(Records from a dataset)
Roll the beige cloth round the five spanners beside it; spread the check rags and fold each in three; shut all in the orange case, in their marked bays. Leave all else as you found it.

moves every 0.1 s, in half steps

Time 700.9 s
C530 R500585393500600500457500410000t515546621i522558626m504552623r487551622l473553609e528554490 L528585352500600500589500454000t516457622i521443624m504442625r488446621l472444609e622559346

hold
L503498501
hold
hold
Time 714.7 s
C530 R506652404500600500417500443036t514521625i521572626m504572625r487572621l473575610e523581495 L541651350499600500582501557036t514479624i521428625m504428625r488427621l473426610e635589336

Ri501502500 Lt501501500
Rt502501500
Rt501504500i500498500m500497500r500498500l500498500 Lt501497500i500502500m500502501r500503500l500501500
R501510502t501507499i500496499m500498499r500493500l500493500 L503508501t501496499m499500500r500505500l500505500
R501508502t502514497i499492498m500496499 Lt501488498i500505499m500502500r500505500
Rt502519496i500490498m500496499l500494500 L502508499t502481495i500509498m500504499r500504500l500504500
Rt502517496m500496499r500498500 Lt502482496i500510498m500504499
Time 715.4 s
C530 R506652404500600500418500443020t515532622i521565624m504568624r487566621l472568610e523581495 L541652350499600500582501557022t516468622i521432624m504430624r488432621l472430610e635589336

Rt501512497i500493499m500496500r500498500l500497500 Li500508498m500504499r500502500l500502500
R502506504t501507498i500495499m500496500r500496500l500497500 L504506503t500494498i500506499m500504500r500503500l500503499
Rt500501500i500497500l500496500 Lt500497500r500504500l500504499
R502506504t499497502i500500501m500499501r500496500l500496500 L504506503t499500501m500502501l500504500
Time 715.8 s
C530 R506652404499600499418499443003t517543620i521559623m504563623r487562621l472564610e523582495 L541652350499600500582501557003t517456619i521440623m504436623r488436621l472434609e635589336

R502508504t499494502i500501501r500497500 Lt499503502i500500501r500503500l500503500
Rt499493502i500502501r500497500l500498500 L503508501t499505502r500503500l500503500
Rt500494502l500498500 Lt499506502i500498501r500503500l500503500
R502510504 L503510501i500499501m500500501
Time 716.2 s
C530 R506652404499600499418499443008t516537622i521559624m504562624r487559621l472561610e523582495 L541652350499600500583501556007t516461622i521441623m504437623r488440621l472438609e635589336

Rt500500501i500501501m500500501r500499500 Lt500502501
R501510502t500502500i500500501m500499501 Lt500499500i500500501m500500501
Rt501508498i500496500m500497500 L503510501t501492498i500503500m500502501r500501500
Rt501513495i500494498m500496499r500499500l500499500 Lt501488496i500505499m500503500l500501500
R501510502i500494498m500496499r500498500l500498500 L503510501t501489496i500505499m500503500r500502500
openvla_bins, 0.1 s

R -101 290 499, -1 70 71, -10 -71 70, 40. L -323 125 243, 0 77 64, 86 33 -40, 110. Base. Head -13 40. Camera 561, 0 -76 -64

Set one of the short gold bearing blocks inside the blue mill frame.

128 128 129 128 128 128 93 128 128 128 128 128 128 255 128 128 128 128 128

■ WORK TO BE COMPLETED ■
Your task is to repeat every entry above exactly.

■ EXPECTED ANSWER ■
Roll the beige cloth round the five spanners beside it; spread the check rags and fold each in three; shut all in the orange case, in their marked bays. Leave all else as you found it.

moves every 0.1 s, in half steps

Time 700.9 s
C530 R500585393500600500457500410000t515546621i522558626m504552623r487551622l473553609e528554490 L528585352500600500589500454000t516457622i521443624m504442625r488446621l472444609e622559346

hold
L503498501
hold
hold
Time 714.7 s
C530 R506652404500600500417500443036t514521625i521572626m504572625r487572621l473575610e523581495 L541651350499600500582501557036t514479624i521428625m504428625r488427621l473426610e635589336

Ri501502500 Lt501501500
Rt502501500
Rt501504500i500498500m500497500r500498500l500498500 Lt501497500i500502500m500502501r500503500l500501500
R501510502t501507499i500496499m500498499r500493500l500493500 L503508501t501496499m499500500r500505500l500505500
R501508502t502514497i499492498m500496499 Lt501488498i500505499m500502500r500505500
Rt502519496i500490498m500496499l500494500 L502508499t502481495i500509498m500504499r500504500l500504500
Rt502517496m500496499r500498500 Lt502482496i500510498m500504499
Time 715.4 s
C530 R506652404500600500418500443020t515532622i521565624m504568624r487566621l472568610e523581495 L541652350499600500582501557022t516468622i521432624m504430624r488432621l472430610e635589336

Rt501512497i500493499m500496500r500498500l500497500 Li500508498m500504499r500502500l500502500
R502506504t501507498i500495499m500496500r500496500l500497500 L504506503t500494498i500506499m500504500r500503500l500503499
Rt500501500i500497500l500496500 Lt500497500r500504500l500504499
R502506504t499497502i500500501m500499501r500496500l500496500 L504506503t499500501m500502501l500504500
Time 715.8 s
C530 R506652404499600499418499443003t517543620i521559623m504563623r487562621l472564610e523582495 L541652350499600500582501557003t517456619i521440623m504436623r488436621l472434609e635589336

R502508504t499494502i500501501r500497500 Lt499503502i500500501r500503500l500503500
Rt499493502i500502501r500497500l500498500 L503508501t499505502r500503500l500503500
Rt500494502l500498500 Lt499506502i500498501r500503500l500503500
R502510504 L503510501i500499501m500500501
Time 716.2 s
C530 R506652404499600499418499443008t516537622i521559624m504562624r487559621l472561610e523582495 L541652350499600500583501556007t516461622i521441623m504437623r488440621l472438609e635589336

Rt500500501i500501501m500500501r500499500 Lt500502501
R501510502t500502500i500500501m500499501 Lt500499500i500500501m500500501
Rt501508498i500496500m500497500 L503510501t501492498i500503500m500502501r500501500
Rt501513495i500494498m500496499r500499500l500499500 Lt501488496i500505499m500503500l500501500
R501510502i500494498m500496499r500498500l500498500 L503510501t501489496i500505499m500503500r500502500
openvla_bins, 0.1 s

R -101 290 499, -1 70 71, -10 -71 70, 40. L -323 125 243, 0 77 64, 86 33 -40, 110. Base. Head -13 40. Camera 561, 0 -76 -64

Set one of the short gold bearing blocks inside the blue mill frame.

128 128 129 128 128 128 93 128 128 128 128 128 128 255 128 128 128 128 128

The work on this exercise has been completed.